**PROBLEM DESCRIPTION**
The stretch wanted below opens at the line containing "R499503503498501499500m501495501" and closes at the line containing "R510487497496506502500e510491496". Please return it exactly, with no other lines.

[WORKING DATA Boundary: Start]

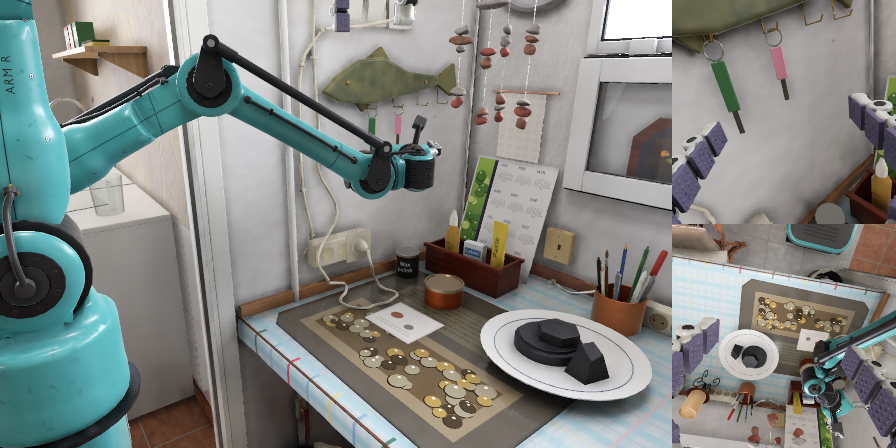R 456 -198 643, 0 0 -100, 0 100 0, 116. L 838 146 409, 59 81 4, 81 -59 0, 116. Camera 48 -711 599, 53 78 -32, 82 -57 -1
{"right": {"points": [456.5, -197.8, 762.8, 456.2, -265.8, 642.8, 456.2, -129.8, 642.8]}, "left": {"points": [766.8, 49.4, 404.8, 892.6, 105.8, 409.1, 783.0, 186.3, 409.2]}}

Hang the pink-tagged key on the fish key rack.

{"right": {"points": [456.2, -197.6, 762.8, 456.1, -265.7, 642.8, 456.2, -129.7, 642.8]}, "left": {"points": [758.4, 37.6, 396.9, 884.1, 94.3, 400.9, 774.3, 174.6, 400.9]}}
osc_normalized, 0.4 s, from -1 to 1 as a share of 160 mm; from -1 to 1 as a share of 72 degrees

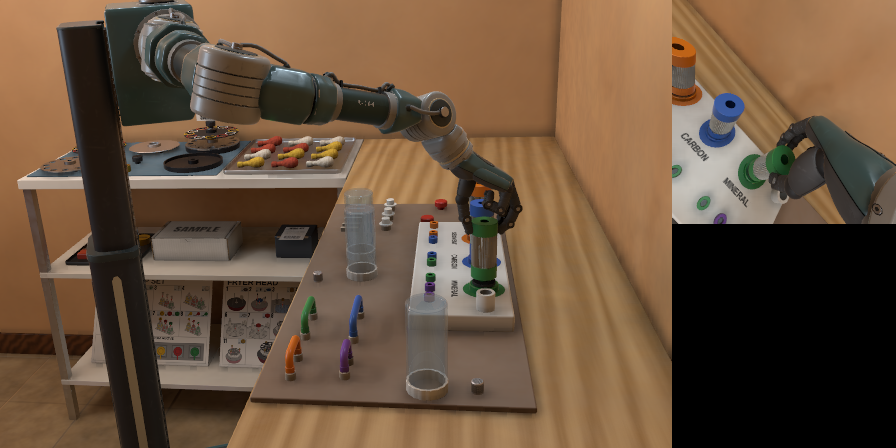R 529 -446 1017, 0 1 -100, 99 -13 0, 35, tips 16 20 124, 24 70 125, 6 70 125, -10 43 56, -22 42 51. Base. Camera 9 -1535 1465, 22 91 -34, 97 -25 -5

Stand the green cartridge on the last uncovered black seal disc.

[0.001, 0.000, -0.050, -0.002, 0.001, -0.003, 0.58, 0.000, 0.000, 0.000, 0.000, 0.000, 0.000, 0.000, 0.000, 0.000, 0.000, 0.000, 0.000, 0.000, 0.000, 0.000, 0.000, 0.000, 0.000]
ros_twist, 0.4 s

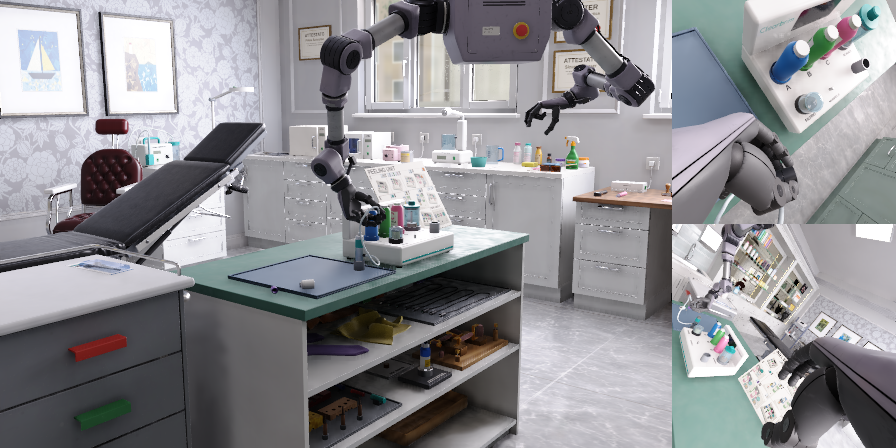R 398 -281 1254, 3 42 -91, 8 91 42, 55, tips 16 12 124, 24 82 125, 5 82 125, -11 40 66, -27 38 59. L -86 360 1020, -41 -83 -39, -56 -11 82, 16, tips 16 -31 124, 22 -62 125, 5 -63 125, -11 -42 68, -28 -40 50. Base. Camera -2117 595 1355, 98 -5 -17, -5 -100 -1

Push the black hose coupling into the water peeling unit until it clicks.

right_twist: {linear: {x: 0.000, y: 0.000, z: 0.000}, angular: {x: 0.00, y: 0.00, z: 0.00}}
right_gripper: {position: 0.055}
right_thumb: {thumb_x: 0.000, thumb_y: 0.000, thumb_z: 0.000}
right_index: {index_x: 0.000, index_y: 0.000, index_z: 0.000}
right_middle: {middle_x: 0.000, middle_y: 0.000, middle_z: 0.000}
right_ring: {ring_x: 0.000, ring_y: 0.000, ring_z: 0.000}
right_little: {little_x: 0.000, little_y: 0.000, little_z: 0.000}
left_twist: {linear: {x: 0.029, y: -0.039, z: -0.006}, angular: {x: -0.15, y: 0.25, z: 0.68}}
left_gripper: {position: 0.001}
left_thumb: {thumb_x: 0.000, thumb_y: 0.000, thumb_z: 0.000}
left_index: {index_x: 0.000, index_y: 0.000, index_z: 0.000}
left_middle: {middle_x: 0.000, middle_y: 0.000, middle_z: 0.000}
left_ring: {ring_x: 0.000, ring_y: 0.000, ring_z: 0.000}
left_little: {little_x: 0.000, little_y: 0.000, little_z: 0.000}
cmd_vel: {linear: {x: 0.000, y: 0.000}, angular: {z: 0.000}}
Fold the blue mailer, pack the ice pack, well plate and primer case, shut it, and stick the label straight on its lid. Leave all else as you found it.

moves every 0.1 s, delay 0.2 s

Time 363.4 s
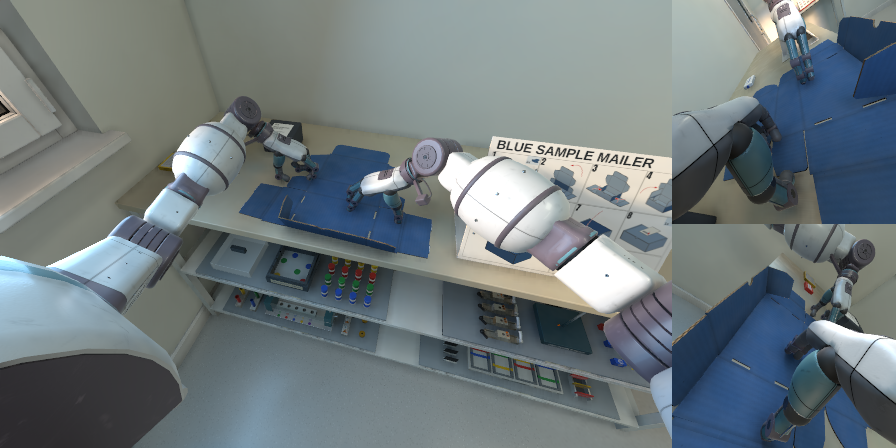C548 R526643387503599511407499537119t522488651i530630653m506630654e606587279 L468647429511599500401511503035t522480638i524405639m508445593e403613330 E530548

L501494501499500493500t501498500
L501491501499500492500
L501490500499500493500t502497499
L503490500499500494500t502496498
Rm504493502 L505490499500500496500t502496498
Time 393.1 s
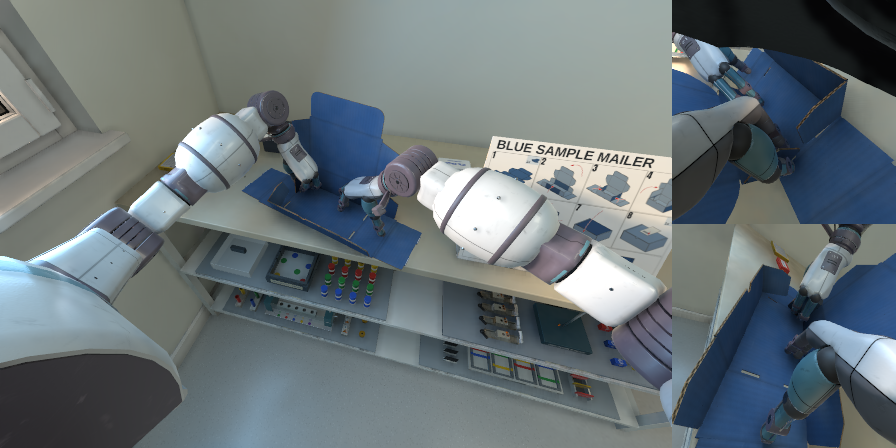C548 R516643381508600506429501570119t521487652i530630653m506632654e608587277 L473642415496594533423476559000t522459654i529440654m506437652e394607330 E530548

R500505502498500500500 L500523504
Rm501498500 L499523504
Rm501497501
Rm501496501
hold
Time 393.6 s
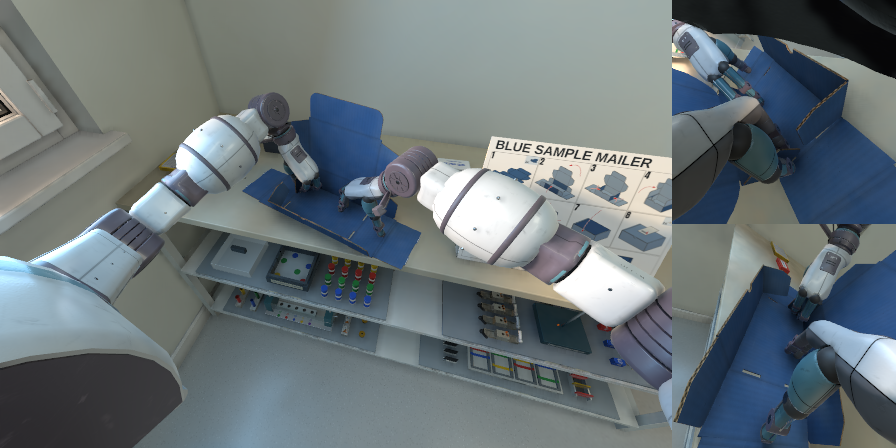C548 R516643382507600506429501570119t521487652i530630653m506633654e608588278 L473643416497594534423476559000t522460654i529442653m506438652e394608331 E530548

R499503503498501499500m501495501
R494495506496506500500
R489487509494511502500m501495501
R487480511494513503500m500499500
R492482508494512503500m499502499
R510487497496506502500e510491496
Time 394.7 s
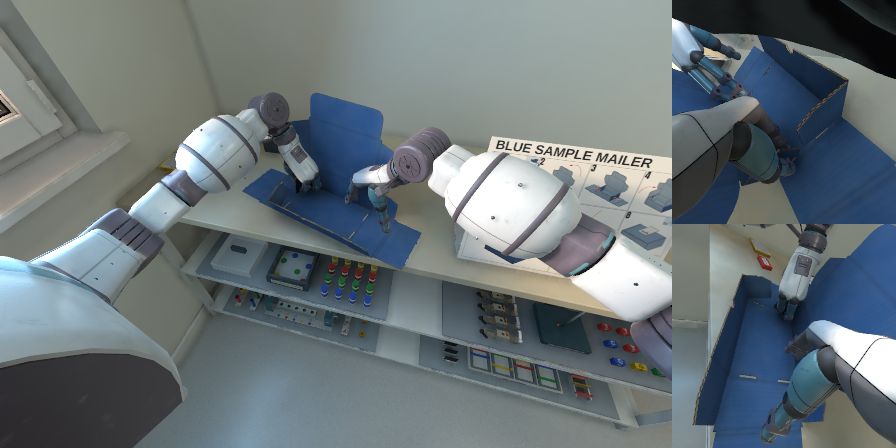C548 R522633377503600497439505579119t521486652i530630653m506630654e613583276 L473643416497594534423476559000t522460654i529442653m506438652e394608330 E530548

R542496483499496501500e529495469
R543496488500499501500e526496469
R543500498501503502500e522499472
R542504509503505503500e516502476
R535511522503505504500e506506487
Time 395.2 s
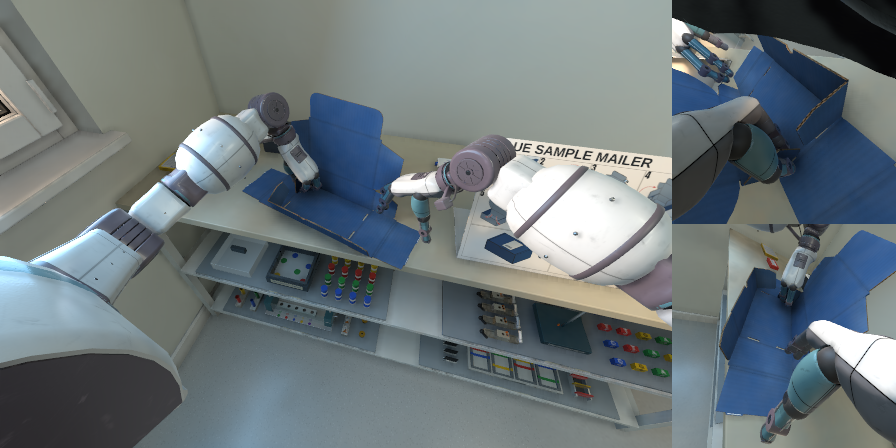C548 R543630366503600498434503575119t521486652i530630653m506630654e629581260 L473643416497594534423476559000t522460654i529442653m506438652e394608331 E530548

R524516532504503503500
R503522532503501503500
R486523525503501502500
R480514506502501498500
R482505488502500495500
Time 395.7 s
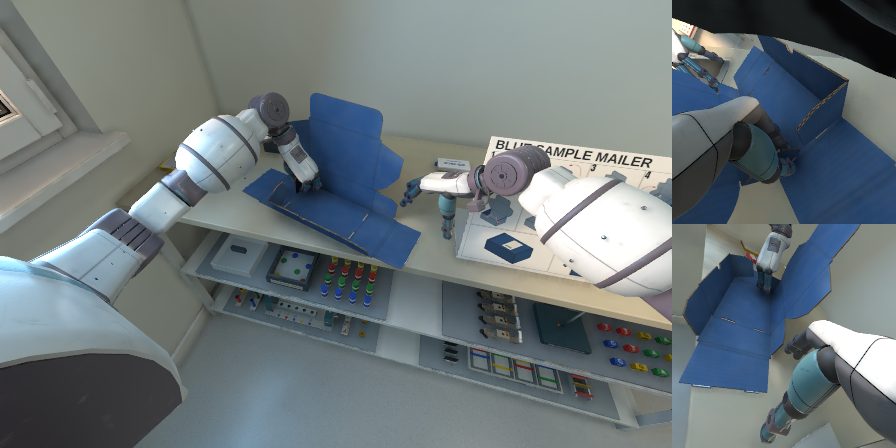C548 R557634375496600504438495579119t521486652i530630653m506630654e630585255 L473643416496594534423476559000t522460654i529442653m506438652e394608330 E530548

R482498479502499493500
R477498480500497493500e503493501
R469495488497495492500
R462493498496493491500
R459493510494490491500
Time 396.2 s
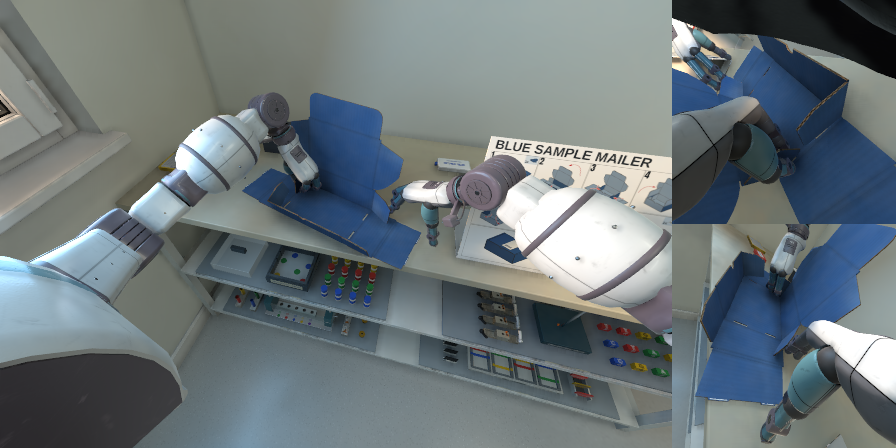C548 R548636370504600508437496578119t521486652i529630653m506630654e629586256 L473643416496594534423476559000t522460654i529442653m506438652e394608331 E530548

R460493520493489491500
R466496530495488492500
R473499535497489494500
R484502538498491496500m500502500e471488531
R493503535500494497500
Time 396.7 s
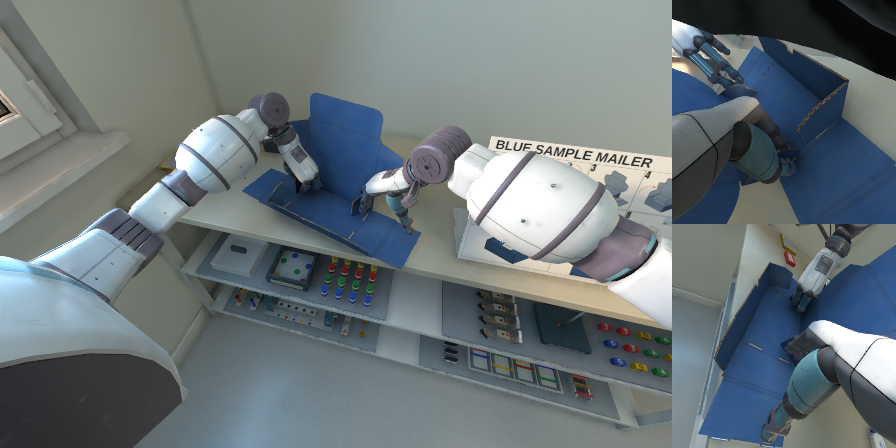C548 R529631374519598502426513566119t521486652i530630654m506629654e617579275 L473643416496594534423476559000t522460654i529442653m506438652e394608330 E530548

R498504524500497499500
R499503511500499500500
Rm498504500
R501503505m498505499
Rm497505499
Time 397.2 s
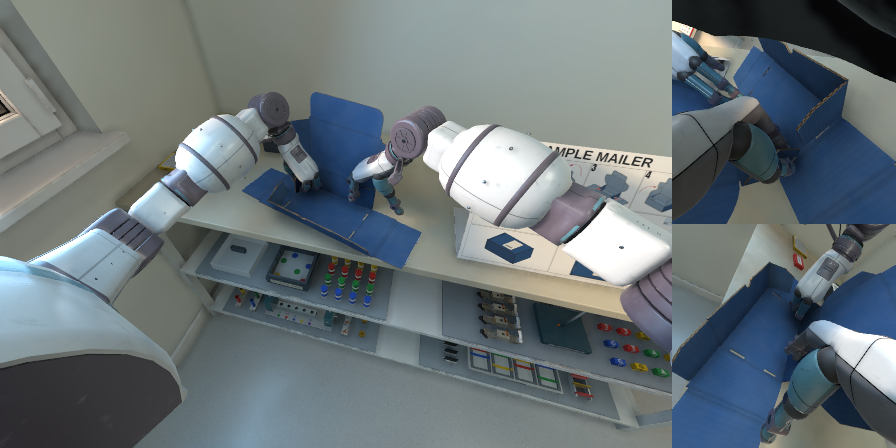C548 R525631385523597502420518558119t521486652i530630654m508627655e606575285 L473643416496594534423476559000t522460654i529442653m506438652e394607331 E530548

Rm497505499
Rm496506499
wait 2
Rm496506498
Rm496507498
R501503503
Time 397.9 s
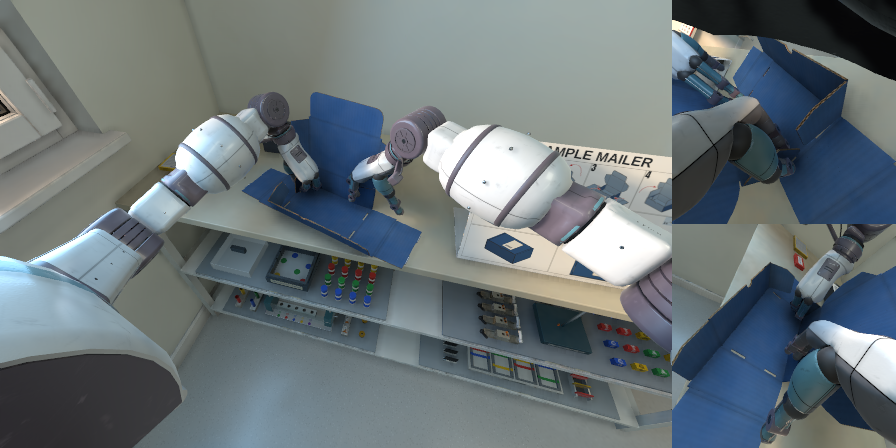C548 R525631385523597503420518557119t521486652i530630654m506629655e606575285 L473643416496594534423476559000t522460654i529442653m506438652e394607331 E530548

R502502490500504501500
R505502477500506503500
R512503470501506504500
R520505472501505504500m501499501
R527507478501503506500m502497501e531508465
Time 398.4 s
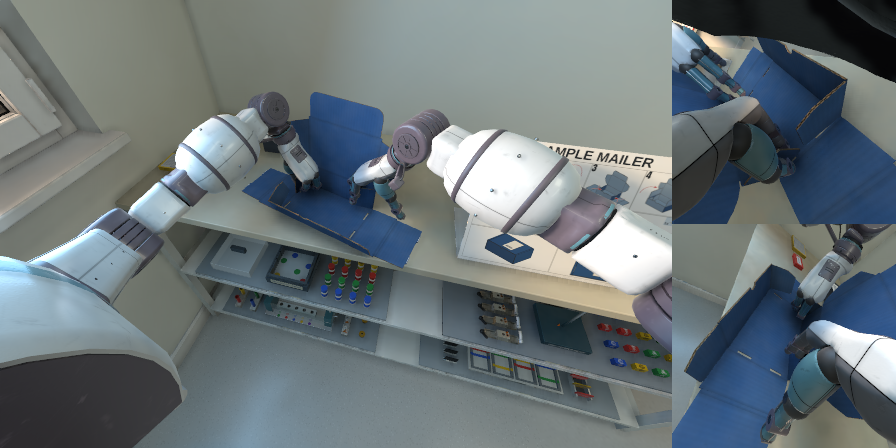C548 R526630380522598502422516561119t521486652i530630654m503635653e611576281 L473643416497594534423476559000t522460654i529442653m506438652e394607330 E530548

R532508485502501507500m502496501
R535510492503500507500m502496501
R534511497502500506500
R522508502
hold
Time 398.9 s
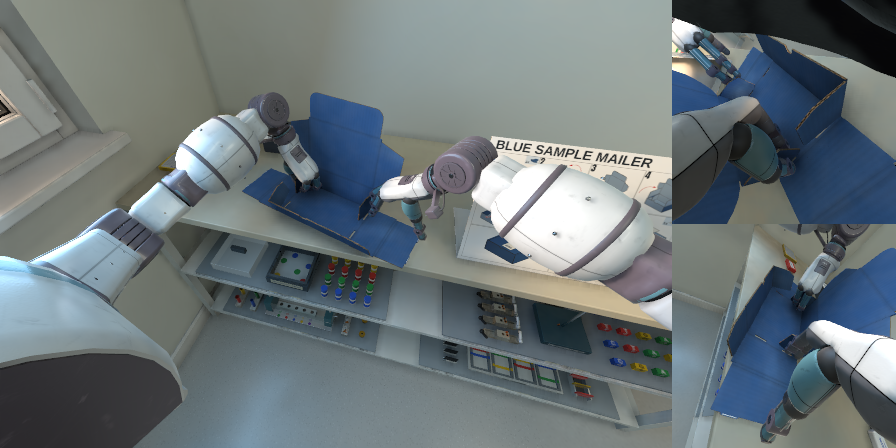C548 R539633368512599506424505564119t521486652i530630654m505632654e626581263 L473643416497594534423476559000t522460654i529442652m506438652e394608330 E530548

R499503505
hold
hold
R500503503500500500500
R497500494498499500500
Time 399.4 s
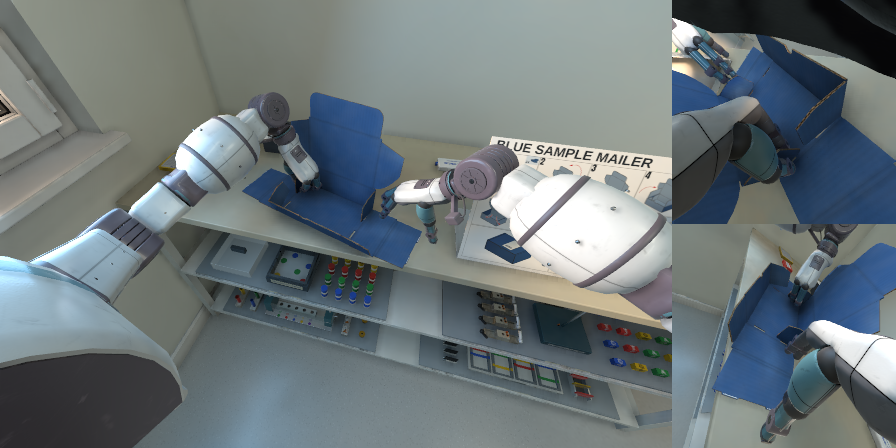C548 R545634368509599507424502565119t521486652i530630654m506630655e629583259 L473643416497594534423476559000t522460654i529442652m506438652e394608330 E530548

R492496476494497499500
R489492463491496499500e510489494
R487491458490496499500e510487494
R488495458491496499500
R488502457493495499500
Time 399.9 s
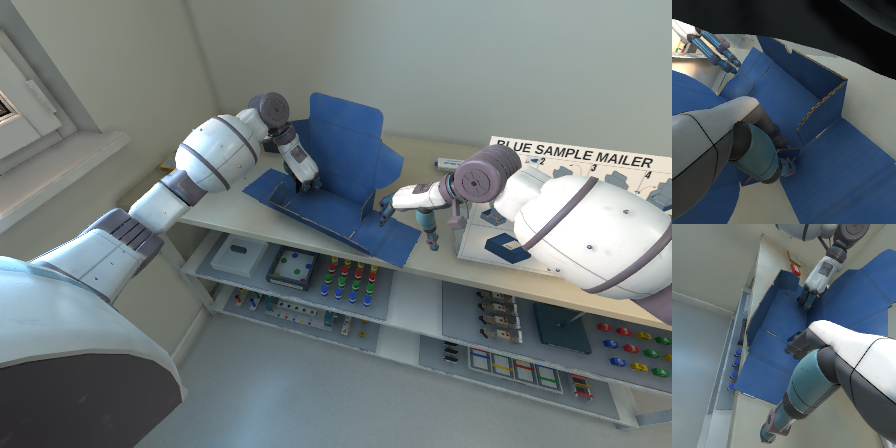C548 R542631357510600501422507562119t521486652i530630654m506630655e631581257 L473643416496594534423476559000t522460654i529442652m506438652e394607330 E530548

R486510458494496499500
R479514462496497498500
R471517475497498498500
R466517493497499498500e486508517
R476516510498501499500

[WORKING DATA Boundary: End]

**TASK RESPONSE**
R499503503498501499500m501495501
R494495506496506500500
R489487509494511502500m501495501
R487480511494513503500m500499500
R492482508494512503500m499502499
R510487497496506502500e510491496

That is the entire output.